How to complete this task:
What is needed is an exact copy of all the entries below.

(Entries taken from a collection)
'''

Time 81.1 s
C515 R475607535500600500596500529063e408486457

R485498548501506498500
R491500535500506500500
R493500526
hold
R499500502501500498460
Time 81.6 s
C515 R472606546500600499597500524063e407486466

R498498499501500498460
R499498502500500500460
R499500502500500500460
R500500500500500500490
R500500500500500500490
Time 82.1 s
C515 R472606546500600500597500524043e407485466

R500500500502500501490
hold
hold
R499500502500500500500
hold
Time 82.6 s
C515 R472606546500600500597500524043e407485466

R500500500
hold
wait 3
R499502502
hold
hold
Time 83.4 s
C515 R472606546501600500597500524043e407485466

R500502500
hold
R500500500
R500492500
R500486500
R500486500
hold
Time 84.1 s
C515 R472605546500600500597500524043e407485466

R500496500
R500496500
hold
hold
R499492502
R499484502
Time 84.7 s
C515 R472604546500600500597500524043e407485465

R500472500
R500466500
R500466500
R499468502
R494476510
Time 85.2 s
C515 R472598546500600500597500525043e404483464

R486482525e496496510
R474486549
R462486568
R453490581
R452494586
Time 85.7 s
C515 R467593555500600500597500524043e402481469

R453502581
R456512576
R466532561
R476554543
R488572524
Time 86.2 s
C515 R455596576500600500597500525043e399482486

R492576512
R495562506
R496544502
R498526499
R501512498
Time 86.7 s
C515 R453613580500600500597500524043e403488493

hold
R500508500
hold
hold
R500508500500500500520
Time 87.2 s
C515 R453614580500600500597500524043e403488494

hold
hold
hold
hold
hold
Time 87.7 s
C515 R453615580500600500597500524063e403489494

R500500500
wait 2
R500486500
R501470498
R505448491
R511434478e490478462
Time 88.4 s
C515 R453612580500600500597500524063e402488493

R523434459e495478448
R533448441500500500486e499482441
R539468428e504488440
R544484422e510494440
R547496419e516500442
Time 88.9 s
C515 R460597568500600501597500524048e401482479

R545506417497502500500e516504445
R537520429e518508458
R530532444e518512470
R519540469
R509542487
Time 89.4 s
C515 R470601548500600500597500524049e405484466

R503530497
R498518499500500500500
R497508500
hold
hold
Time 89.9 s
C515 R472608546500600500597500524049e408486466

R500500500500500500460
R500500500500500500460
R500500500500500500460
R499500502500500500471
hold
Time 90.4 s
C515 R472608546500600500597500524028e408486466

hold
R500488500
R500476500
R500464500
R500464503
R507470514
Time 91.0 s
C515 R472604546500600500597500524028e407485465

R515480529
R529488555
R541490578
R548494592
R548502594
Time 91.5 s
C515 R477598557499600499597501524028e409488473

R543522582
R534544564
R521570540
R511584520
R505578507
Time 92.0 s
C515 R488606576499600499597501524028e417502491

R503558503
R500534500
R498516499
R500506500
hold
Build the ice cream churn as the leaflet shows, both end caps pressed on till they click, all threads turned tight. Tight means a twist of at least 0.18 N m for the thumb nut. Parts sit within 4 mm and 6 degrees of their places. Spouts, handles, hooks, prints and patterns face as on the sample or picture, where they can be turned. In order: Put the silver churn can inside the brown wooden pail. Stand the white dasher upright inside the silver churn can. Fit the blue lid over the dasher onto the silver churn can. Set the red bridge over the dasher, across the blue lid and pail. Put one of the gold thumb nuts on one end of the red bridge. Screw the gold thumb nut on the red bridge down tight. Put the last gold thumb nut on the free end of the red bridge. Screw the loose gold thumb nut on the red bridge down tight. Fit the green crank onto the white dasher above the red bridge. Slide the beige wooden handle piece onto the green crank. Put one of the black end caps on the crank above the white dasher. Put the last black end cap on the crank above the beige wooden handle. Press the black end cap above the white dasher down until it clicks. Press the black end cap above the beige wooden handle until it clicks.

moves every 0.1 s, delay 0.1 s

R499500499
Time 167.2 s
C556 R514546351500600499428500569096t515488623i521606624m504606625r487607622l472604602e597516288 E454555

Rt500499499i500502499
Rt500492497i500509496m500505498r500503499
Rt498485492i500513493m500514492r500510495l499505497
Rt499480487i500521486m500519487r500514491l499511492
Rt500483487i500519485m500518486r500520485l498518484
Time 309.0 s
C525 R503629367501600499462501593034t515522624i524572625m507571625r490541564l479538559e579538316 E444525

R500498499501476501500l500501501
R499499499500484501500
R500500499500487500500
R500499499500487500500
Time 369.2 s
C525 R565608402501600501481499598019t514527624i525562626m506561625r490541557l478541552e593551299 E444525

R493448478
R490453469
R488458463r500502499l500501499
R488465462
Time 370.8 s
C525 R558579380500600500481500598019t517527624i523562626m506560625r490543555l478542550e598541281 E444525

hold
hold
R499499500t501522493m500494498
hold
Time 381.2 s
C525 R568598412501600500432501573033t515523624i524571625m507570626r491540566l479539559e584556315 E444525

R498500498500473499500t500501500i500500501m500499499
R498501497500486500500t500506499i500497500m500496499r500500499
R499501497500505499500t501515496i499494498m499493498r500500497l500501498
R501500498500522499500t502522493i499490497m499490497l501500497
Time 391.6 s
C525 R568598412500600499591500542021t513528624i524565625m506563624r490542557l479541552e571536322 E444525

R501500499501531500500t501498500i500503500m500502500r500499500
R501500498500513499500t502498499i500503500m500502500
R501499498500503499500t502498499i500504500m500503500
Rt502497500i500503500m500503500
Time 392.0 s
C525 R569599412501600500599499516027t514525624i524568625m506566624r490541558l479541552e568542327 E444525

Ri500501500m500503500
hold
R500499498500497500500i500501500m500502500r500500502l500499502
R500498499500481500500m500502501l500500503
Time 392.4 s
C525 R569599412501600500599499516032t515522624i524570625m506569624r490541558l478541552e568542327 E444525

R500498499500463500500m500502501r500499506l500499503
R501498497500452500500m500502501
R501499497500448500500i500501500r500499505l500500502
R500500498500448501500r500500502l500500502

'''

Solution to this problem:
Time 81.1 s
C515 R475607535500600500596500529063e408486457

R485498548501506498500
R491500535500506500500
R493500526
hold
R499500502501500498460
Time 81.6 s
C515 R472606546500600499597500524063e407486466

R498498499501500498460
R499498502500500500460
R499500502500500500460
R500500500500500500490
R500500500500500500490
Time 82.1 s
C515 R472606546500600500597500524043e407485466

R500500500502500501490
hold
hold
R499500502500500500500
hold
Time 82.6 s
C515 R472606546500600500597500524043e407485466

R500500500
hold
wait 3
R499502502
hold
hold
Time 83.4 s
C515 R472606546501600500597500524043e407485466

R500502500
hold
R500500500
R500492500
R500486500
R500486500
hold
Time 84.1 s
C515 R472605546500600500597500524043e407485466

R500496500
R500496500
hold
hold
R499492502
R499484502
Time 84.7 s
C515 R472604546500600500597500524043e407485465

R500472500
R500466500
R500466500
R499468502
R494476510
Time 85.2 s
C515 R472598546500600500597500525043e404483464

R486482525e496496510
R474486549
R462486568
R453490581
R452494586
Time 85.7 s
C515 R467593555500600500597500524043e402481469

R453502581
R456512576
R466532561
R476554543
R488572524
Time 86.2 s
C515 R455596576500600500597500525043e399482486

R492576512
R495562506
R496544502
R498526499
R501512498
Time 86.7 s
C515 R453613580500600500597500524043e403488493

hold
R500508500
hold
hold
R500508500500500500520
Time 87.2 s
C515 R453614580500600500597500524043e403488494

hold
hold
hold
hold
hold
Time 87.7 s
C515 R453615580500600500597500524063e403489494

R500500500
wait 2
R500486500
R501470498
R505448491
R511434478e490478462
Time 88.4 s
C515 R453612580500600500597500524063e402488493

R523434459e495478448
R533448441500500500486e499482441
R539468428e504488440
R544484422e510494440
R547496419e516500442
Time 88.9 s
C515 R460597568500600501597500524048e401482479

R545506417497502500500e516504445
R537520429e518508458
R530532444e518512470
R519540469
R509542487
Time 89.4 s
C515 R470601548500600500597500524049e405484466

R503530497
R498518499500500500500
R497508500
hold
hold
Time 89.9 s
C515 R472608546500600500597500524049e408486466

R500500500500500500460
R500500500500500500460
R500500500500500500460
R499500502500500500471
hold
Time 90.4 s
C515 R472608546500600500597500524028e408486466

hold
R500488500
R500476500
R500464500
R500464503
R507470514
Time 91.0 s
C515 R472604546500600500597500524028e407485465

R515480529
R529488555
R541490578
R548494592
R548502594
Time 91.5 s
C515 R477598557499600499597501524028e409488473

R543522582
R534544564
R521570540
R511584520
R505578507
Time 92.0 s
C515 R488606576499600499597501524028e417502491

R503558503
R500534500
R498516499
R500506500
hold
Build the ice cream churn as the leaflet shows, both end caps pressed on till they click, all threads turned tight. Tight means a twist of at least 0.18 N m for the thumb nut. Parts sit within 4 mm and 6 degrees of their places. Spouts, handles, hooks, prints and patterns face as on the sample or picture, where they can be turned. In order: Put the silver churn can inside the brown wooden pail. Stand the white dasher upright inside the silver churn can. Fit the blue lid over the dasher onto the silver churn can. Set the red bridge over the dasher, across the blue lid and pail. Put one of the gold thumb nuts on one end of the red bridge. Screw the gold thumb nut on the red bridge down tight. Put the last gold thumb nut on the free end of the red bridge. Screw the loose gold thumb nut on the red bridge down tight. Fit the green crank onto the white dasher above the red bridge. Slide the beige wooden handle piece onto the green crank. Put one of the black end caps on the crank above the white dasher. Put the last black end cap on the crank above the beige wooden handle. Press the black end cap above the white dasher down until it clicks. Press the black end cap above the beige wooden handle until it clicks.

moves every 0.1 s, delay 0.1 s

R499500499
Time 167.2 s
C556 R514546351500600499428500569096t515488623i521606624m504606625r487607622l472604602e597516288 E454555

Rt500499499i500502499
Rt500492497i500509496m500505498r500503499
Rt498485492i500513493m500514492r500510495l499505497
Rt499480487i500521486m500519487r500514491l499511492
Rt500483487i500519485m500518486r500520485l498518484
Time 309.0 s
C525 R503629367501600499462501593034t515522624i524572625m507571625r490541564l479538559e579538316 E444525

R500498499501476501500l500501501
R499499499500484501500
R500500499500487500500
R500499499500487500500
Time 369.2 s
C525 R565608402501600501481499598019t514527624i525562626m506561625r490541557l478541552e593551299 E444525

R493448478
R490453469
R488458463r500502499l500501499
R488465462
Time 370.8 s
C525 R558579380500600500481500598019t517527624i523562626m506560625r490543555l478542550e598541281 E444525

hold
hold
R499499500t501522493m500494498
hold
Time 381.2 s
C525 R568598412501600500432501573033t515523624i524571625m507570626r491540566l479539559e584556315 E444525

R498500498500473499500t500501500i500500501m500499499
R498501497500486500500t500506499i500497500m500496499r500500499
R499501497500505499500t501515496i499494498m499493498r500500497l500501498
R501500498500522499500t502522493i499490497m499490497l501500497
Time 391.6 s
C525 R568598412500600499591500542021t513528624i524565625m506563624r490542557l479541552e571536322 E444525

R501500499501531500500t501498500i500503500m500502500r500499500
R501500498500513499500t502498499i500503500m500502500
R501499498500503499500t502498499i500504500m500503500
Rt502497500i500503500m500503500
Time 392.0 s
C525 R569599412501600500599499516027t514525624i524568625m506566624r490541558l479541552e568542327 E444525

Ri500501500m500503500
hold
R500499498500497500500i500501500m500502500r500500502l500499502
R500498499500481500500m500502501l500500503
Time 392.4 s
C525 R569599412501600500599499516032t515522624i524570625m506569624r490541558l478541552e568542327 E444525

R500498499500463500500m500502501r500499506l500499503
R501498497500452500500m500502501
R501499497500448500500i500501500r500499505l500500502
R500500498500448501500r500500502l500500502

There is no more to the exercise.